Слава богу, Катя сама его бросила, точнее, его семинар, просто исчезла после единственного весеннего и по ощущениям совершенно юношеского первого и последнего их свидания — на лавочке под отцветающими яблонями. От его поцелуев она раскраснелась, стала похожа на взъерошенного воробушка, разлетелись белокурые, льняные волосики, он обнимал ее крепко-крепко, прижимал ухо к груди, слушая, как колотится младенческое сердце. Она почти вырвалась тогда, убежала, он не стал догонять. Он знал, что рискует, что, пойди Катя куда след, — конец всему, но вместе с тем чувствовал: не пойдет. Эта — нет. В крайнем случае сочинит стишок-другой-третий.
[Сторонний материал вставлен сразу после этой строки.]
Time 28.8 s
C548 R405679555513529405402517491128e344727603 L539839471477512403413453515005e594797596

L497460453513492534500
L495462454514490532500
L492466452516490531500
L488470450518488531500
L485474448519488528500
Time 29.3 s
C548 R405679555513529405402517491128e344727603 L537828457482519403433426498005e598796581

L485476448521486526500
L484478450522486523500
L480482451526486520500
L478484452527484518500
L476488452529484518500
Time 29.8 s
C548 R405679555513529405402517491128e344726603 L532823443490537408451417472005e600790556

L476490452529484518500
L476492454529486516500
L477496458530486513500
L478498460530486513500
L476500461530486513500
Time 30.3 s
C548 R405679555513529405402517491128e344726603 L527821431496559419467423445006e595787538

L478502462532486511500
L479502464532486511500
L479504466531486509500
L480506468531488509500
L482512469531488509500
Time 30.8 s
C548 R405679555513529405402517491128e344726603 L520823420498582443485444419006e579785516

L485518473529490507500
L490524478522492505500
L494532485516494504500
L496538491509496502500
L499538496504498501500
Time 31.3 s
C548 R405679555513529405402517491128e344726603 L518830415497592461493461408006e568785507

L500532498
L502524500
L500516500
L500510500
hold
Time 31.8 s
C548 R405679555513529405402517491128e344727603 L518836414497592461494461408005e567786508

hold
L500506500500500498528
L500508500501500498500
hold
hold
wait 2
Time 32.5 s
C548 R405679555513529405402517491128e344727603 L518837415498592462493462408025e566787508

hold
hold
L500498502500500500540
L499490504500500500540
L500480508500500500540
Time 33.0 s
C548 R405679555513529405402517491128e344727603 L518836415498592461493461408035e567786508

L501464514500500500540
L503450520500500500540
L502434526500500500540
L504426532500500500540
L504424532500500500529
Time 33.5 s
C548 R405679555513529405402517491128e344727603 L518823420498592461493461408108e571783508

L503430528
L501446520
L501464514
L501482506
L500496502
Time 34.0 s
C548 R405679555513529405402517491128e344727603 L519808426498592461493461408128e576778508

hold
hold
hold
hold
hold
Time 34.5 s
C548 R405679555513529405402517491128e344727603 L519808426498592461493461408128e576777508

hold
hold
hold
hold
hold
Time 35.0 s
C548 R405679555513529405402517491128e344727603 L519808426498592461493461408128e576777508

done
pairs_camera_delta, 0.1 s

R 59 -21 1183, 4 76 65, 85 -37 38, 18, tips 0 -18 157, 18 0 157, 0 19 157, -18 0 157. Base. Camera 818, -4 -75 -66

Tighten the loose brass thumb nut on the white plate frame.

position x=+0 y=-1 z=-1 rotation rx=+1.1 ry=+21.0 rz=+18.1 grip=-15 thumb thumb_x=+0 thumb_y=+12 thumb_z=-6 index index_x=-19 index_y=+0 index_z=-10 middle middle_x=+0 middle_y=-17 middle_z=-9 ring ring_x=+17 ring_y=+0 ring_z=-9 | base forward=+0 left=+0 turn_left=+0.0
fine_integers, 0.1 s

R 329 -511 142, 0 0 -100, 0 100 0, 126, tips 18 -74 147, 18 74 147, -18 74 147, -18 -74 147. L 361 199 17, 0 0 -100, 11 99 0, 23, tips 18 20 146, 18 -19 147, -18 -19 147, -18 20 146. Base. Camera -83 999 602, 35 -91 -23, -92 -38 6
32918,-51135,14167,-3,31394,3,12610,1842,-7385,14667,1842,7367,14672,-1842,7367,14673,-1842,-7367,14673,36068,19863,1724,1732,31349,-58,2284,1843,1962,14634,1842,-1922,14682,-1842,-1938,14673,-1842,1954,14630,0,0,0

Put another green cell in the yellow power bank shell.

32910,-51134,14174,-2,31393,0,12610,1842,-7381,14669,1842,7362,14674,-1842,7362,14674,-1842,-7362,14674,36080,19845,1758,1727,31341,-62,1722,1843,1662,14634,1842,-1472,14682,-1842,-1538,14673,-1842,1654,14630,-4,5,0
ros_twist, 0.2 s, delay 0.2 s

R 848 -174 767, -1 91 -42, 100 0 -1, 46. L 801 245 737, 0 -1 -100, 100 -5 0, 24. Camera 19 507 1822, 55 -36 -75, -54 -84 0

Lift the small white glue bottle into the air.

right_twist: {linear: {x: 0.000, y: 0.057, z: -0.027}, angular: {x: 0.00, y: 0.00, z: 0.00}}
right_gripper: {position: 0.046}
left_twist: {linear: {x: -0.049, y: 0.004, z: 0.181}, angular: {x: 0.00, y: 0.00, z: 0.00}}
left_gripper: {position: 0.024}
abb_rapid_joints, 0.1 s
После яблочного свидания Катя не явилась на семинар. Ни на следующий, ни на последующий, уже последний в том учебном году, на котором Ланин ставил зачеты — автоматом всем. Кто-то протянул и ее зачетку, пробормотав: «Катя просила, она у врача задержалась», и он послушно, щедро поставил и ей, ничуть не тревожась, совершенно уверенный, что она обязательно появится еще, не сейчас, так в сентябре. Но она так и не появилась. Осенью однокурсницы рассказали: Катя уехала, вообще из Москвы, перевелась в питерский университет. И только тут скребнуло, он подумал, что не увидит ее, возможно, уже никогда. Через несколько лет на кафедру пришел толстый конверт. На его имя. Он уже не работал тогда в университете, но ему позвонили — и он заехал. В конверте лежала книжка стихов, форматом в четвертушку, в мягкой голубой обложке, на дурной бумаге и с опечатками — из самых первых перестроечных ласточек, выпущенных «за счет средств автора». Это были Катины стихи, многие он узнал, вспомнил. Обратный адрес на конверте отсутствовал. Ни какой-нибудь записки, хоть клочка или пометки в книжке не было — только в нахохленной птичке на обложке ему почудился тихий ее привет.